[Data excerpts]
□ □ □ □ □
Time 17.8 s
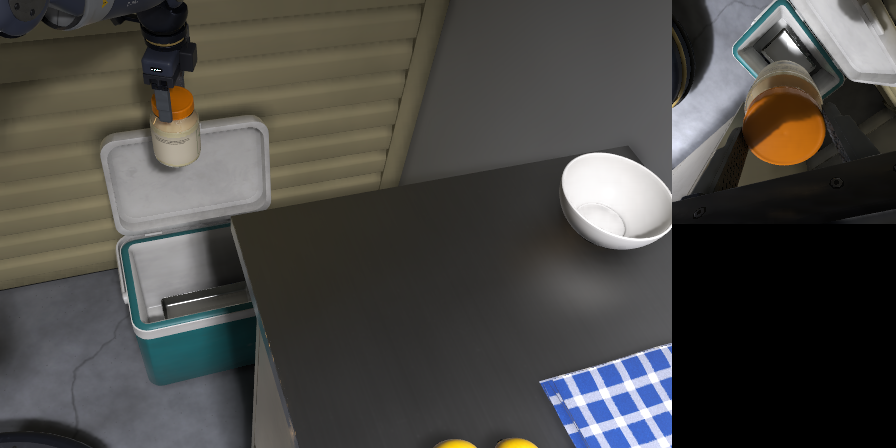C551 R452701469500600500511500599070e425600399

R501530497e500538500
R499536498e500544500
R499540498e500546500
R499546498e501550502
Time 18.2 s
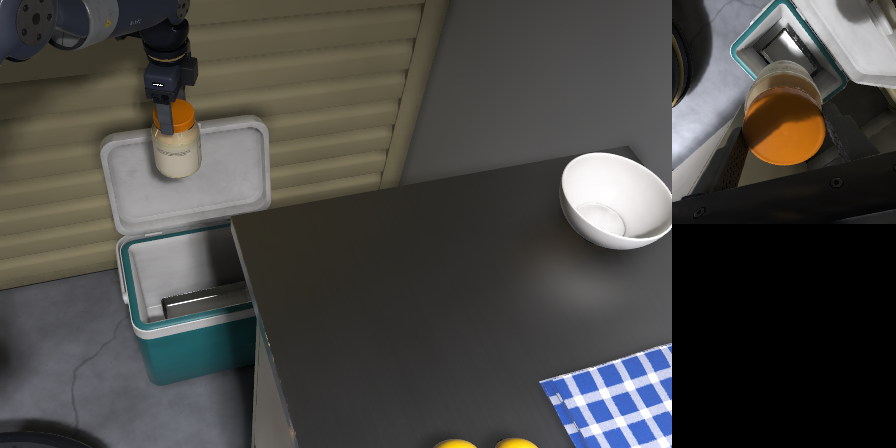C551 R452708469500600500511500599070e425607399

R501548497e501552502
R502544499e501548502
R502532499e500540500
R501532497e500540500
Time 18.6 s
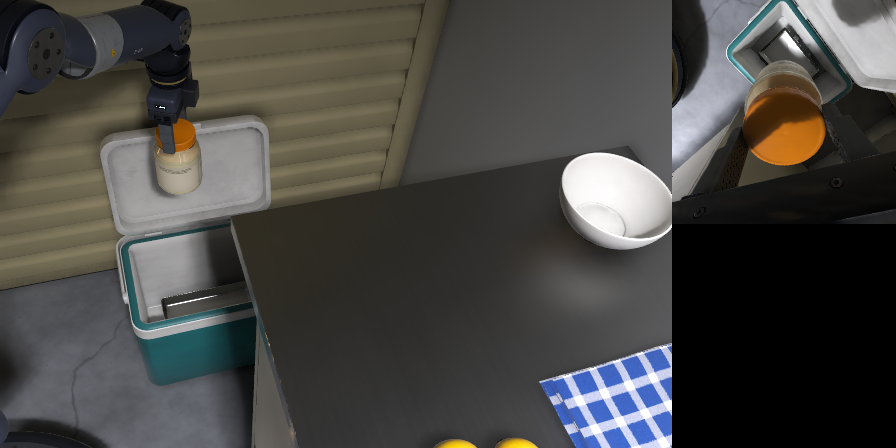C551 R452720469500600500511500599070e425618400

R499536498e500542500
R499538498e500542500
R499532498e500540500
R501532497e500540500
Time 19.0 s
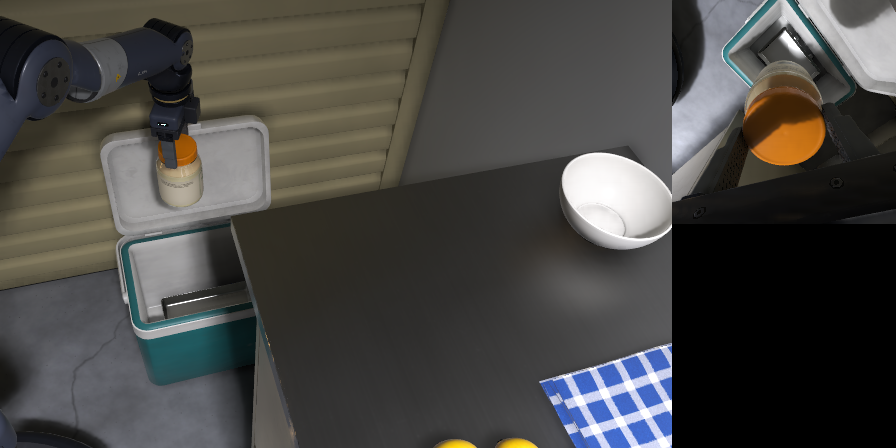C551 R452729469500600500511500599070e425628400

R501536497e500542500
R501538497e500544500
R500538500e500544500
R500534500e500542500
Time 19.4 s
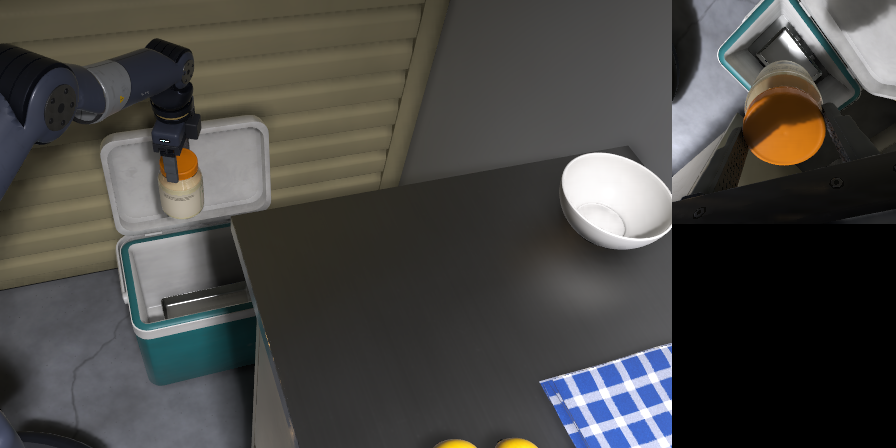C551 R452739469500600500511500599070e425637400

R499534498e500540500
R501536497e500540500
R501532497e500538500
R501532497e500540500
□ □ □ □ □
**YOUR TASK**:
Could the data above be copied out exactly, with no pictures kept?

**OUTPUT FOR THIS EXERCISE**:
Time 17.8 s
C551 R452701469500600500511500599070e425600399

R501530497e500538500
R499536498e500544500
R499540498e500546500
R499546498e501550502
Time 18.2 s
C551 R452708469500600500511500599070e425607399

R501548497e501552502
R502544499e501548502
R502532499e500540500
R501532497e500540500
Time 18.6 s
C551 R452720469500600500511500599070e425618400

R499536498e500542500
R499538498e500542500
R499532498e500540500
R501532497e500540500
Time 19.0 s
C551 R452729469500600500511500599070e425628400

R501536497e500542500
R501538497e500544500
R500538500e500544500
R500534500e500542500
Time 19.4 s
C551 R452739469500600500511500599070e425637400

R499534498e500540500
R501536497e500540500
R501532497e500538500
R501532497e500540500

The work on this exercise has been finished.